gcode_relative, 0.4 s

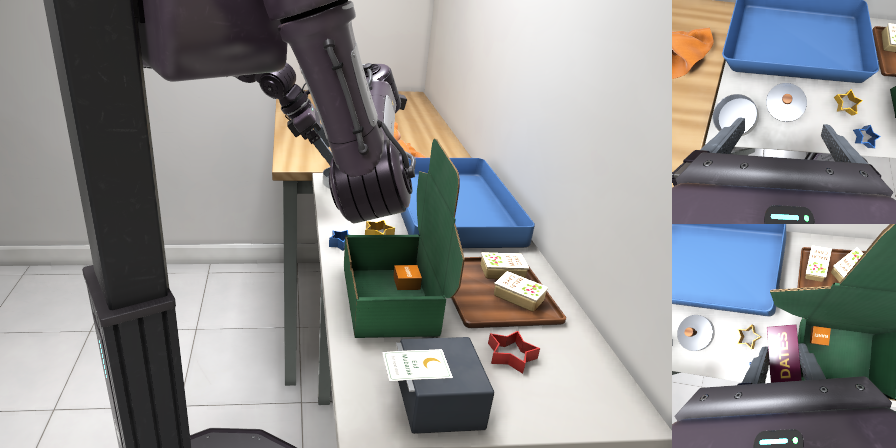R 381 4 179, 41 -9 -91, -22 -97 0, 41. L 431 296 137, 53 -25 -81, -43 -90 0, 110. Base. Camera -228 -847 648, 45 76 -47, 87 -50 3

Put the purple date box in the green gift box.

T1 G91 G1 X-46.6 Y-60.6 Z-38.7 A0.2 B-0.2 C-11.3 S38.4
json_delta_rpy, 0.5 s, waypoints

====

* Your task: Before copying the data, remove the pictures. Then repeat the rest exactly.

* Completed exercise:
gcode_relative, 0.4 s

R 381 4 179, 41 -9 -91, -22 -97 0, 41. L 431 296 137, 53 -25 -81, -43 -90 0, 110. Base. Camera -228 -847 648, 45 76 -47, 87 -50 3

Put the purple date box in the green gift box.

T1 G91 G1 X-46.6 Y-60.6 Z-38.7 A0.2 B-0.2 C-11.3 S38.4
json_delta_rpy, 0.5 s, waypoints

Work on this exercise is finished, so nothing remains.